Simulations and study of electrochemical hydrogen energy conversion in EasyTest Cell

Abstract An EasyTest Cell concept is applied to study the performance characteristics of the electrochemical processor for polymer electrolyte membrane electrochemical hydrogen energy converters (PEM EHEC), broadly known as a membrane electrode assembly (MEA). A series of MEAs consisting of Nafion 117 polymer electrolyte and magnetron sputtered Pt, IrO x , and composite IrO x /Pt/IrO x catalysts with varying catalytic loadings were investigated. The partial electrode reactions proceeding in the real PEM EHEC, namely hydrogen oxidation (HOR), hydrogen evolution (HER), oxygen reduction (ORR), and oxygen evolution (OER), are simulated and studied in a recently developed test cell with a unitized gas compartment. The EasyTest Cell design gives possibilities for strict control of the experimental conditions by avoiding the usage of any auxilliary gas conditioning equipment.
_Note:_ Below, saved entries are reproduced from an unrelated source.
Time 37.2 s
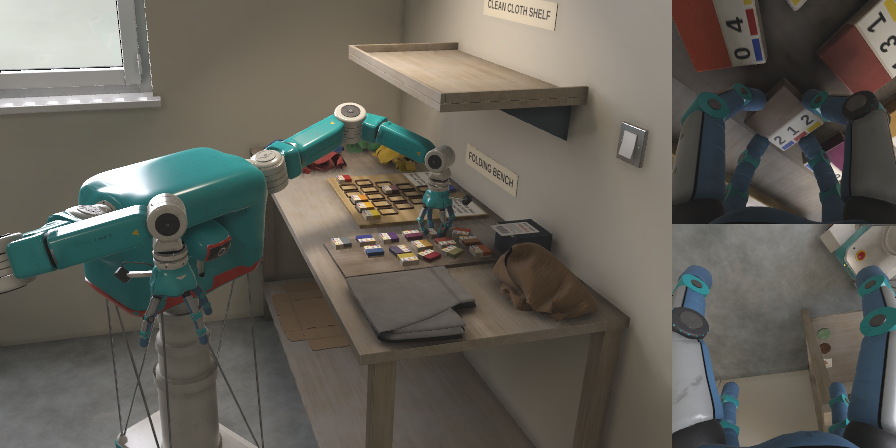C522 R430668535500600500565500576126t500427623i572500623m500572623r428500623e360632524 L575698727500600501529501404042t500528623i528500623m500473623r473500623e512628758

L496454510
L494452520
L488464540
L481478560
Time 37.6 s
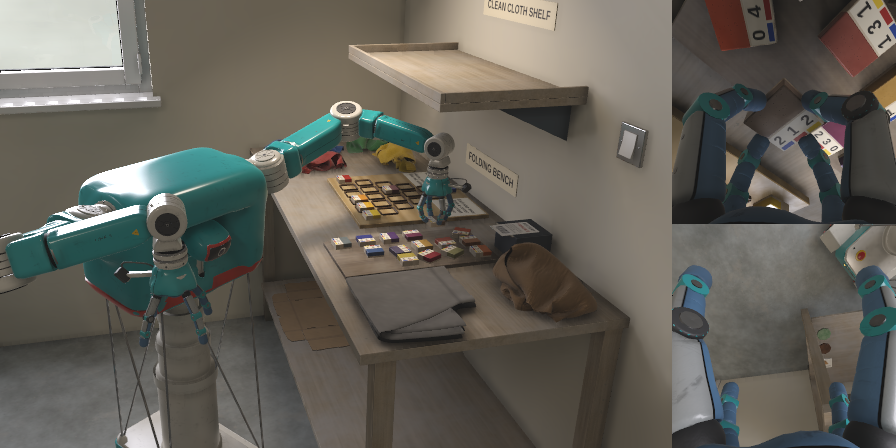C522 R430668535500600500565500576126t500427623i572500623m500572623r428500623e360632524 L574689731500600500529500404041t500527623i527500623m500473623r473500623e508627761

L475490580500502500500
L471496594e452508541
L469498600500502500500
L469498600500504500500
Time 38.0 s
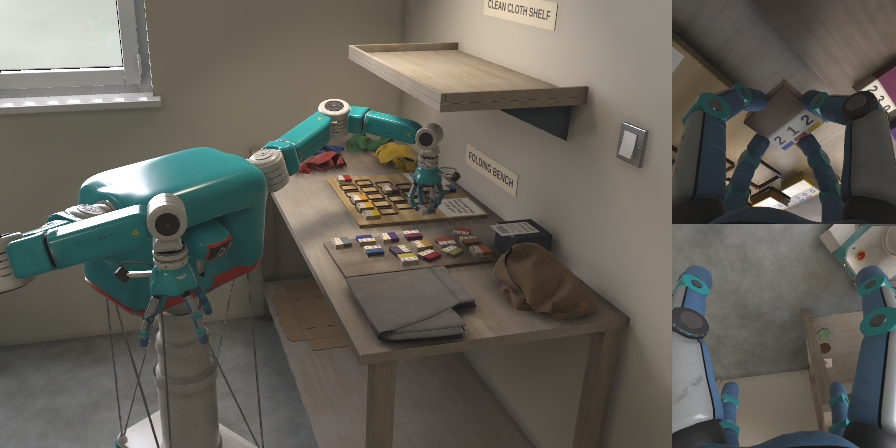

By varying the thickness of the sputtered Pt film, the catalyst loading is remarkably reduced (from 0.5 to 0.06 mg cm −2 or about 8 times) for both HOR and HER without any sacrifice of the electrode performance. The electrode with 0.2 mg cm −2 sputtered IrO x shows the best OER performance. The composite IrO x /Pt/IrO x electrode demonstrated a bi-functional catalytic activity toward both OER and ORR, as well as improved gas diffusion properties toward ORR compared to the single Pt layer with the same catalytic loading. A phenomenological criterion for evaluating the gas diffusion properties of the electrodes is proposed. The applied testing approach is validated via comparison of the results obtained in the EasyTestCell and the common laboratory PEM electrolytic cell.